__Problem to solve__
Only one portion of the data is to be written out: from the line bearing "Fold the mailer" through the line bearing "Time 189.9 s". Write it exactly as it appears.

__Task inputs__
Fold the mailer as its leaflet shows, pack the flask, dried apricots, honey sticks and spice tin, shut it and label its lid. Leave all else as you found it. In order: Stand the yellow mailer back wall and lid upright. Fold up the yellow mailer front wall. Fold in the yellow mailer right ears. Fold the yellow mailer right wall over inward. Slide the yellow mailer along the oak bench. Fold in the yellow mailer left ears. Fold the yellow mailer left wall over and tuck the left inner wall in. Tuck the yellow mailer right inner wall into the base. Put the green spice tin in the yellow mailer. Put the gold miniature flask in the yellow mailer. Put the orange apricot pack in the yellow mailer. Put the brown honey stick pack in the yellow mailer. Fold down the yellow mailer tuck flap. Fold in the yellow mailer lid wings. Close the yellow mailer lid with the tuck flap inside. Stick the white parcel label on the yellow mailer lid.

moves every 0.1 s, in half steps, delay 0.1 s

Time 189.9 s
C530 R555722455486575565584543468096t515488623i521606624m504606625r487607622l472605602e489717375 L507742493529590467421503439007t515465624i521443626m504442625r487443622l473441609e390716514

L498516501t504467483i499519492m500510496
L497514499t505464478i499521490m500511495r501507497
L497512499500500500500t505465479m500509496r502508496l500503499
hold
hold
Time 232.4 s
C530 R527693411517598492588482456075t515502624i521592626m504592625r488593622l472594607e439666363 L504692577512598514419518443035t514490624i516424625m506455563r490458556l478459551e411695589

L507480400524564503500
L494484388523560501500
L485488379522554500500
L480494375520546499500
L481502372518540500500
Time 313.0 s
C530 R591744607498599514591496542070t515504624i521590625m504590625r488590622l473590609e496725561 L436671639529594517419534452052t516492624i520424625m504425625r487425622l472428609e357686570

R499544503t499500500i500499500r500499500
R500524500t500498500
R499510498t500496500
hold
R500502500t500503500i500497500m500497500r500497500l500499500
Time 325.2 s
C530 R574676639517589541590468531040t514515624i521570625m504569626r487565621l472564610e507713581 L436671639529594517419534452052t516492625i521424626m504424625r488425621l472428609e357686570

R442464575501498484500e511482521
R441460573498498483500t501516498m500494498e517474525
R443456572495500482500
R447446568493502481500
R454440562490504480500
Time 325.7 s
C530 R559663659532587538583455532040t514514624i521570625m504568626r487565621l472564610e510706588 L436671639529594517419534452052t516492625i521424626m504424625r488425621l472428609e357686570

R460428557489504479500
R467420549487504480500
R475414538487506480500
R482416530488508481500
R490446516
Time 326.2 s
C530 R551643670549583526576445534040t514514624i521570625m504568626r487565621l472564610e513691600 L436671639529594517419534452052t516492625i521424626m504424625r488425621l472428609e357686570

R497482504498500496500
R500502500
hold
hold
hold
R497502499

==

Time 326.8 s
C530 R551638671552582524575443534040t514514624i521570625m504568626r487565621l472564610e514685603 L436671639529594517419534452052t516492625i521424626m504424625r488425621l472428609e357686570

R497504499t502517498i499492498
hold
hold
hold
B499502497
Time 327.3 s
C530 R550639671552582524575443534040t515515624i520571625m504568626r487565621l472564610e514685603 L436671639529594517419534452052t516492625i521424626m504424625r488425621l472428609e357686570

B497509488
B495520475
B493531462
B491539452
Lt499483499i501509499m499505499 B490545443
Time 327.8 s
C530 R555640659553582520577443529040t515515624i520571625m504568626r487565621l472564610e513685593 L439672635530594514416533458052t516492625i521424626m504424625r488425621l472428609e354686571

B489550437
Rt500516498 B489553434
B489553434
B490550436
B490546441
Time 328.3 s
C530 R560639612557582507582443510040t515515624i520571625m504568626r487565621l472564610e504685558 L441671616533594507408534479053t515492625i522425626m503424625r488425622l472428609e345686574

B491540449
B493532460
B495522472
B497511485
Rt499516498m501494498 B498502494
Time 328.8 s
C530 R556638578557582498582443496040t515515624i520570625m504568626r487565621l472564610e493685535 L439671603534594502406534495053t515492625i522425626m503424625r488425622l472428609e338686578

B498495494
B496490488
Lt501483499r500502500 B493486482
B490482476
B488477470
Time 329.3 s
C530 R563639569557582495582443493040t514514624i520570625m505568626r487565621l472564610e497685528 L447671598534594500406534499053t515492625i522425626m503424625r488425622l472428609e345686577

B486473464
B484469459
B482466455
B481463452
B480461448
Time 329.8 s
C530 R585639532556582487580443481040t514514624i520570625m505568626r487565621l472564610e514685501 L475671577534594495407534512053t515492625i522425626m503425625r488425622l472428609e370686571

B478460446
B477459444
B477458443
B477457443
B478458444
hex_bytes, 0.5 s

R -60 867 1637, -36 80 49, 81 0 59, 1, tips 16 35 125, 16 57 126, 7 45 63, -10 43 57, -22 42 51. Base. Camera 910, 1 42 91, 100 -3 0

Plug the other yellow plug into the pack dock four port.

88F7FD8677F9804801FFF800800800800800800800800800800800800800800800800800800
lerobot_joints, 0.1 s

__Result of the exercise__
Fold the mailer as its leaflet shows, pack the flask, dried apricots, honey sticks and spice tin, shut it and label its lid. Leave all else as you found it. In order: Stand the yellow mailer back wall and lid upright. Fold up the yellow mailer front wall. Fold in the yellow mailer right ears. Fold the yellow mailer right wall over inward. Slide the yellow mailer along the oak bench. Fold in the yellow mailer left ears. Fold the yellow mailer left wall over and tuck the left inner wall in. Tuck the yellow mailer right inner wall into the base. Put the green spice tin in the yellow mailer. Put the gold miniature flask in the yellow mailer. Put the orange apricot pack in the yellow mailer. Put the brown honey stick pack in the yellow mailer. Fold down the yellow mailer tuck flap. Fold in the yellow mailer lid wings. Close the yellow mailer lid with the tuck flap inside. Stick the white parcel label on the yellow mailer lid.

moves every 0.1 s, in half steps, delay 0.1 s

Time 189.9 s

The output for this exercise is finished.